O filme se estrutura como um mosaico de testemunhos e confrontos simbólicos, colocando lado a lado figuras como Luiz Inácio Lula da Silva, Jair Bolsonaro e o pastor Silas Malafaia, todos falando em nome de uma verdade maior, todos reivindicando algum tipo de legitimidade moral ou histórica. Petra Costa, que já havia explorado a crise democrática em Democracia em Vertigem, volta a narrar em primeira pessoa, mas aqui com um tom ainda mais melancólico, como se testemunhasse não apenas o desgaste de instituições, e sim a lenta substituição de uma democracia frágil por uma teocracia difusa, sem nome oficial, mas com enorme poder de veto sobre corpos, desejos e políticas públicas. A pergunta que atravessa o filme é simples e devastadora: quando uma democracia termina e quando uma teocracia começa ou será que já começamos a chamar de “vontade do povo” aquilo que, no fundo, é vontade de poucos púlpitos superpoderosos.
Há um mérito estético e político particular na forma como o documentário filma os templos e os palanques como se fossem o mesmo espaço sagrado, apenas com microfones de formatos distintos. O enquadramento insistente em mãos erguidas, olhos fechados, lágrimas e bandeiras revela a fusão entre culto e campanha, entre oração e comício: tudo é espetáculo, tudo é liturgia de adesão, tudo é coreografia de fé e medo. Esse gesto visual cria uma espécie de teologia da imagem política, na qual a cruz e a bandeira não apenas convivem, mas se tornam indissociáveis, inaugurando uma forma de nacionalismo devocional que transforma qualquer discordância em blasfêmia, qualquer crítica em perseguição espiritual, qualquer divergência em guerra do bem contra o mal.
As reflexões que o filme provoca são menos confortáveis que qualquer debate raso sobre “laicidade do Estado”. O documentário expõe o modo como a retórica apocalíptica serve como tecnologia de governo a cada vez que se diz que o mundo está à beira do colapso, que a família está sob ataque, que Deus foi expulso da escola e do Parlamento, cria-se um clima de urgência que justifica o excepcional, o autoritário, o intolerante.

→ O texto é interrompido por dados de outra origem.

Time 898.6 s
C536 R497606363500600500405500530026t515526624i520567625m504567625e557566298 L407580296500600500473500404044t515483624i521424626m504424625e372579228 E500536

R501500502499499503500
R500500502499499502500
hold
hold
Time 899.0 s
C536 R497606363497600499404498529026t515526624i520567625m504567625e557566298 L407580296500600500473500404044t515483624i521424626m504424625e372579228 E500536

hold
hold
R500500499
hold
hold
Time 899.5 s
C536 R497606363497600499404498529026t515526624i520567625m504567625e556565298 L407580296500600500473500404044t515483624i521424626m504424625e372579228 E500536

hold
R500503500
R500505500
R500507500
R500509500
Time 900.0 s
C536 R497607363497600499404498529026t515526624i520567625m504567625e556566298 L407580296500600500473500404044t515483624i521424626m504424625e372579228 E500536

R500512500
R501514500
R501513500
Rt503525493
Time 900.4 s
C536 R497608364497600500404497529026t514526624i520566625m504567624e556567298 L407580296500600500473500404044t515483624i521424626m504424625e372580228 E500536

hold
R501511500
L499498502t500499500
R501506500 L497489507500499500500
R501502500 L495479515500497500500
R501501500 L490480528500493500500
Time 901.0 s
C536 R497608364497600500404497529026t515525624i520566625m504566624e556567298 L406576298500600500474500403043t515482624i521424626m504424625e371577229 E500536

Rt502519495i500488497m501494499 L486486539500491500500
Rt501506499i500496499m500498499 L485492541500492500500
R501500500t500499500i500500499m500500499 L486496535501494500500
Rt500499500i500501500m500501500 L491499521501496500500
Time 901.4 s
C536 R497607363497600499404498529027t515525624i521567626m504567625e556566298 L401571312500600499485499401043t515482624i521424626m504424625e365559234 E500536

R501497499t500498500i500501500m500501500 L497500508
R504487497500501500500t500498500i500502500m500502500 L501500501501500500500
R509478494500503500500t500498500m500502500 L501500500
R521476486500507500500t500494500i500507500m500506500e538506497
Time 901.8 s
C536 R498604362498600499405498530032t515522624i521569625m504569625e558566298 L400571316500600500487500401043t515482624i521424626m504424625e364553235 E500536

A promessa do fim do mundo funciona como cheque em branco assinado pela população com medo, entregue a líderes que falam em nome de Deus, mas negociam em nome de bancadas, verbas, emendas, cargos e blindagens jurídicas extremamente concretas.
O filme também sugere, de modo sutil, que o apocalipse verdadeiro não é o que está nas profecias bíblicas, mas aquele que se insinua no esvaziamento da política como espaço de conflito racional, substituída por uma guerra santa permanente. Quando o debate público se converte em batalha espiritual, partidos viram seitas e cidadãos viram fiéis, cada vez menos dispostos a negociar, reconhecer o outro, admitir a complexidade do mundo. A democracia, que depende de concessões, ambiguidades, dúvidas e procedimentos, não resiste por muito tempo ao delírio de certeza absoluta alimentado por pastores midiáticos e líderes populistas que se retroalimentam em um círculo de legitimação mútua.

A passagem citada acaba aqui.